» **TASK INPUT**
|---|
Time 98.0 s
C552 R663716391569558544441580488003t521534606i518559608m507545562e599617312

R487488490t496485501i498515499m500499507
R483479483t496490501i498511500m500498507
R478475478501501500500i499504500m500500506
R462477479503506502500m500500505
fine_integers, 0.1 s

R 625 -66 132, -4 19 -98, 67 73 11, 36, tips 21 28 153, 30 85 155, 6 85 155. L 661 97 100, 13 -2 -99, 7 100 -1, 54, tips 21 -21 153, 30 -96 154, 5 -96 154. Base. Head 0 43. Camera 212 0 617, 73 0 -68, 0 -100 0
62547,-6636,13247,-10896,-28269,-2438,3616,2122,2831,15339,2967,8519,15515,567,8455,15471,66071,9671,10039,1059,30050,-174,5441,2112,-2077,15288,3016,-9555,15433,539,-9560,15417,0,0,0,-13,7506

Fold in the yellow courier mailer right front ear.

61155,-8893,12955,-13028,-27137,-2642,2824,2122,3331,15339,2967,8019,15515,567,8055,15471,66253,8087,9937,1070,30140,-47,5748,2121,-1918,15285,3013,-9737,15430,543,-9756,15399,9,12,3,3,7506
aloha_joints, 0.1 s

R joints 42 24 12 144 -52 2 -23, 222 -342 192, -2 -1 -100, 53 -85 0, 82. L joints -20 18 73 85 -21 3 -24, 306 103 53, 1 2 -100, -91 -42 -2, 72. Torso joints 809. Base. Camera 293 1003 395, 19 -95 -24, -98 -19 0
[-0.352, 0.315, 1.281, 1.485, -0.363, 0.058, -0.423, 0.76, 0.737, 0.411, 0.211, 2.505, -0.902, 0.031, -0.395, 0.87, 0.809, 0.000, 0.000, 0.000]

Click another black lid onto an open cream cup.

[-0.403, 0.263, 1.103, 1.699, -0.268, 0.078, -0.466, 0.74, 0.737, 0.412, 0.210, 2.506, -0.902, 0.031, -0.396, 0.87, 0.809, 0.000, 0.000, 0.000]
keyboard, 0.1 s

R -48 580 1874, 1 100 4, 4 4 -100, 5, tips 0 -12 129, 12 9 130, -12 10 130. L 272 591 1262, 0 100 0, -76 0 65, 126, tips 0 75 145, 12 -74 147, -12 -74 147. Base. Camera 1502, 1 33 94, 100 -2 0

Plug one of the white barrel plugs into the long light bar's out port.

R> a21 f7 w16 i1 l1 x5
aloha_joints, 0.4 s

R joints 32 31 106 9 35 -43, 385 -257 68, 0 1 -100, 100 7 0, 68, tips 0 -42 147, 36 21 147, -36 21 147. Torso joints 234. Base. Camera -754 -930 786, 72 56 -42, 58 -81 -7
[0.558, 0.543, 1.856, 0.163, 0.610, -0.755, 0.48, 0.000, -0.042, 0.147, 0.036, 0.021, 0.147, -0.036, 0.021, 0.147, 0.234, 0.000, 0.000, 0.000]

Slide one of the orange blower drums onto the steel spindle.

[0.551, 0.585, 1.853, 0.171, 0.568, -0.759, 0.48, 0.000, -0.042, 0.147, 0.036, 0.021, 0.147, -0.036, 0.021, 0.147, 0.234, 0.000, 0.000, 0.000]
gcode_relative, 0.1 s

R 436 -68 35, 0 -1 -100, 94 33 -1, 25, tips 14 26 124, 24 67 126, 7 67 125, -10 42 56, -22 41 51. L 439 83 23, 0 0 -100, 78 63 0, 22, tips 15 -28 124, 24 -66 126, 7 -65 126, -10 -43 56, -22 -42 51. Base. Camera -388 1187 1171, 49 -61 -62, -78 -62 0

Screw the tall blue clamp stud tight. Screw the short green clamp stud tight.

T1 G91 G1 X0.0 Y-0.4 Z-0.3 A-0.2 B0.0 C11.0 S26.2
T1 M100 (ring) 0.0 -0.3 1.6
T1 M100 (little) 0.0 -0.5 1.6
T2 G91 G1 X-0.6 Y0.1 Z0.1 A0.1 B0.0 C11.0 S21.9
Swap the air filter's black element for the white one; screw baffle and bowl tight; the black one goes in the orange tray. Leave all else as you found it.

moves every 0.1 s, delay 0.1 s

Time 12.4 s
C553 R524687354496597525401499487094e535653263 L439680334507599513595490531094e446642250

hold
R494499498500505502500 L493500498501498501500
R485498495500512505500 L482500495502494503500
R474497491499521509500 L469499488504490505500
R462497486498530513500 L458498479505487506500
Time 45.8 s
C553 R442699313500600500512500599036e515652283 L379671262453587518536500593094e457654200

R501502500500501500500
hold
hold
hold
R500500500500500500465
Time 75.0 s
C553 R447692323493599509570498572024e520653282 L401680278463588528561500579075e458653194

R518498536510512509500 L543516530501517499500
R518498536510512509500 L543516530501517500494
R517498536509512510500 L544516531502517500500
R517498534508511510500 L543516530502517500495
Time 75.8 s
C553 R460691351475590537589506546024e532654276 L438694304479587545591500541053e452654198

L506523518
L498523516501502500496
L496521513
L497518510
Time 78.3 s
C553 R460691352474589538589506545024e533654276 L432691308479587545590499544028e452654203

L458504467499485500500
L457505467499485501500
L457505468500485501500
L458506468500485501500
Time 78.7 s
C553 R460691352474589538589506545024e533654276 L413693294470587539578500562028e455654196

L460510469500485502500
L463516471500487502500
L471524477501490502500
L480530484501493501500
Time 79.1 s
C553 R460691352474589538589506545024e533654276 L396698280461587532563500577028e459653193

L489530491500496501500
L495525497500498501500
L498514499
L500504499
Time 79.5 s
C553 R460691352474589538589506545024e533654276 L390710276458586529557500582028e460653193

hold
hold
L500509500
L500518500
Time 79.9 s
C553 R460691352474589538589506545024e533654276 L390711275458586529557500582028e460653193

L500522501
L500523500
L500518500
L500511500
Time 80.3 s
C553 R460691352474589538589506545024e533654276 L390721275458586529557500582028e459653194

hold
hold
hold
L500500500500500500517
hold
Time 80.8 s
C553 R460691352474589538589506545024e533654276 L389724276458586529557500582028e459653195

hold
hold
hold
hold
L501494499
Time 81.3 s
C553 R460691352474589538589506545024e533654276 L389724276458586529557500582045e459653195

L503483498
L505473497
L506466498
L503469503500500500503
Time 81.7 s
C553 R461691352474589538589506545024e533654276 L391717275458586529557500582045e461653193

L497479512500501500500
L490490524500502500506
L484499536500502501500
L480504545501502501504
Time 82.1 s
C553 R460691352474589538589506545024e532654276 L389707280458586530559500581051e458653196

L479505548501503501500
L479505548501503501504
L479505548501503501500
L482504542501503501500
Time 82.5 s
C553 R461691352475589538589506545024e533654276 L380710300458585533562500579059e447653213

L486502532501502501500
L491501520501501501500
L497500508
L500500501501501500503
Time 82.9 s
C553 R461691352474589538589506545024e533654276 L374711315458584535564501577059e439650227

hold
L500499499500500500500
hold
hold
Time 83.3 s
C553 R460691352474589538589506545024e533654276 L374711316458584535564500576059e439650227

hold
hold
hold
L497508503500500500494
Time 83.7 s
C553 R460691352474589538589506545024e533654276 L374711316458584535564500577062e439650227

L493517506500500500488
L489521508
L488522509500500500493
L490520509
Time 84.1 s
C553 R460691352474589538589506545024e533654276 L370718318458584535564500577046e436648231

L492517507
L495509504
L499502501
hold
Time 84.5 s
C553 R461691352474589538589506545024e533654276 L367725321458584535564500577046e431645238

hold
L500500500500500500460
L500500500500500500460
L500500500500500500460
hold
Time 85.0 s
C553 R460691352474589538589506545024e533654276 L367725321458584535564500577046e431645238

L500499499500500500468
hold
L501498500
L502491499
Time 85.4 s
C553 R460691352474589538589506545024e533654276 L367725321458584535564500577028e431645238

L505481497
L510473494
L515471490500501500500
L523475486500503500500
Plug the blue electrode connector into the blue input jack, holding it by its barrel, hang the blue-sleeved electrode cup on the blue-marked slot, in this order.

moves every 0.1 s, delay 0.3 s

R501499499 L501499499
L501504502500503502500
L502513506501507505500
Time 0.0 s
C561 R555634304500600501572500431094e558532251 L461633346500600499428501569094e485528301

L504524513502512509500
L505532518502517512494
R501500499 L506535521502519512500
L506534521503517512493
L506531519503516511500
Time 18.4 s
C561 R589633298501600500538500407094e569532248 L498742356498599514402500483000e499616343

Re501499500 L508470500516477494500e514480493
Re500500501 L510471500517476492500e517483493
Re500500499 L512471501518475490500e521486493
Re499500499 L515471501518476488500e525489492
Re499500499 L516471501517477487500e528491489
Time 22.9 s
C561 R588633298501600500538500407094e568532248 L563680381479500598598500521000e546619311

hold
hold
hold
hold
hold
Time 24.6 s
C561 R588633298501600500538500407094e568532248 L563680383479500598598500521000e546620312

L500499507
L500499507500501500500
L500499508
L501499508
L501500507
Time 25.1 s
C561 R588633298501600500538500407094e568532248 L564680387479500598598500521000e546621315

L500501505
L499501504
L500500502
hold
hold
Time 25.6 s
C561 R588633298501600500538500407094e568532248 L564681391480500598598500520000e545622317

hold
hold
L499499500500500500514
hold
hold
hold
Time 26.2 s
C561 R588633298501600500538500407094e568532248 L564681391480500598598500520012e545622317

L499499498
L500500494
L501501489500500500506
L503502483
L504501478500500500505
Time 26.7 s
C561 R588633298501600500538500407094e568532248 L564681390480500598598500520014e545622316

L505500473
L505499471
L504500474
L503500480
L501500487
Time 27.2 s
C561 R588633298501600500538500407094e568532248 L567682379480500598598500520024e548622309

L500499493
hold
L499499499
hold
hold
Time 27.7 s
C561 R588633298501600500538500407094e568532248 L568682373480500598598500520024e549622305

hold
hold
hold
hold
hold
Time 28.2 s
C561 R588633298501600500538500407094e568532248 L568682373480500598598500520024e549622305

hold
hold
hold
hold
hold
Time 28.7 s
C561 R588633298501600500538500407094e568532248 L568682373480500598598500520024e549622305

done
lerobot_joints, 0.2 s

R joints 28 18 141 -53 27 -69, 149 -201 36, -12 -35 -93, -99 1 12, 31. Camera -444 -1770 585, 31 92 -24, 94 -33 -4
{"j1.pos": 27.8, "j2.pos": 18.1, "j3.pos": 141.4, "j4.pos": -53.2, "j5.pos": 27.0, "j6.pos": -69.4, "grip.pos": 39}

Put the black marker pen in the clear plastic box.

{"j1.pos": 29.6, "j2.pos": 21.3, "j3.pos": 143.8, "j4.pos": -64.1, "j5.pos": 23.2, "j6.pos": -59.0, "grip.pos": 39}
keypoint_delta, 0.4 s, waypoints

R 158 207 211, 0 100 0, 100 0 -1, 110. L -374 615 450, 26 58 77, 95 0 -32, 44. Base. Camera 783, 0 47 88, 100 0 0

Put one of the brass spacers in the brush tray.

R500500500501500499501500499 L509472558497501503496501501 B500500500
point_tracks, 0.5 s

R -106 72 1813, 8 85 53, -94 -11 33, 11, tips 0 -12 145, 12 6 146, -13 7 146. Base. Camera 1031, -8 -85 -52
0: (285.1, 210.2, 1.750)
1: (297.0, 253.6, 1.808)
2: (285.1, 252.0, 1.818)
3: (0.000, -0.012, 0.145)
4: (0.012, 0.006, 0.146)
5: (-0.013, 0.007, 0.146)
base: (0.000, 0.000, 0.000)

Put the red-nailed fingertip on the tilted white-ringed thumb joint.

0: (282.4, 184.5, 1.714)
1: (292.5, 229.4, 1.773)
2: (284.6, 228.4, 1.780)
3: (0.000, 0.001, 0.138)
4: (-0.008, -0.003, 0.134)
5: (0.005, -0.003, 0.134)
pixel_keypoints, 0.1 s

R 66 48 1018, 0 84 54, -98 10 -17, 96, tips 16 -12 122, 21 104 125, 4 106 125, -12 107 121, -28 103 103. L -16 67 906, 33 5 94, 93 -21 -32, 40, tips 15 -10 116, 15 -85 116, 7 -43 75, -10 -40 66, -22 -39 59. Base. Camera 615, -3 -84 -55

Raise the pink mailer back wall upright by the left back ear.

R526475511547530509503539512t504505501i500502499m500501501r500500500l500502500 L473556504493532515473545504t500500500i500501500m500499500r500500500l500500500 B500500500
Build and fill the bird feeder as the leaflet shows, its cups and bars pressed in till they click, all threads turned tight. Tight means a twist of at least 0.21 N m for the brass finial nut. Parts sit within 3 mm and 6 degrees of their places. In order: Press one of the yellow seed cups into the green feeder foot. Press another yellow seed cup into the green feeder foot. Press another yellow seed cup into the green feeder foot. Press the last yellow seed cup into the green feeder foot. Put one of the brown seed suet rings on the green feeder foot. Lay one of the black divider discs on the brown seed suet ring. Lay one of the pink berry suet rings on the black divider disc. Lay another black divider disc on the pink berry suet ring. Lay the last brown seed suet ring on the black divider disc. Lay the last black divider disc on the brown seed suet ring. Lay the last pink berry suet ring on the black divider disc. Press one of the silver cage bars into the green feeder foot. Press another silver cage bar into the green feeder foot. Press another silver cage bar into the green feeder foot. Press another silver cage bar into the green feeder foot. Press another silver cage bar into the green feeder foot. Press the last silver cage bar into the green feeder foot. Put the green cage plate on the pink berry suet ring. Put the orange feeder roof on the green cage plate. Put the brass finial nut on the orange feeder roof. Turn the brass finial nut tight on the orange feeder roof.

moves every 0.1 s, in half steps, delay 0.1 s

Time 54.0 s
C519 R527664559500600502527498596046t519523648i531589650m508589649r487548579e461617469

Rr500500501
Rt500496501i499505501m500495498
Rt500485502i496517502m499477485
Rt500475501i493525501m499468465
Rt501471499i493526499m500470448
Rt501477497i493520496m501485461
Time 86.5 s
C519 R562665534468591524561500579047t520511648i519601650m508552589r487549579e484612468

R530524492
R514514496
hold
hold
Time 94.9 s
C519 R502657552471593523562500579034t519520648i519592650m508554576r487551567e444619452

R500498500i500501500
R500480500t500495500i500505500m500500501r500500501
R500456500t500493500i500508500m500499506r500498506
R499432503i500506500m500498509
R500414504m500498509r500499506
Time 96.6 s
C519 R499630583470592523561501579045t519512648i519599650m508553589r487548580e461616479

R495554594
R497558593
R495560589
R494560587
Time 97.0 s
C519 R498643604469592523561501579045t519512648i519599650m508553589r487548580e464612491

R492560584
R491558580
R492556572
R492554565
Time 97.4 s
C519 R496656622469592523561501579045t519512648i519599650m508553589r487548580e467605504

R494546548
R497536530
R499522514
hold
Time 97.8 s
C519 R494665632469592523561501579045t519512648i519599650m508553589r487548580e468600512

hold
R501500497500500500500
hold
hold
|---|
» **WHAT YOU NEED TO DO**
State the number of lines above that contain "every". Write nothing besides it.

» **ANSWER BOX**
3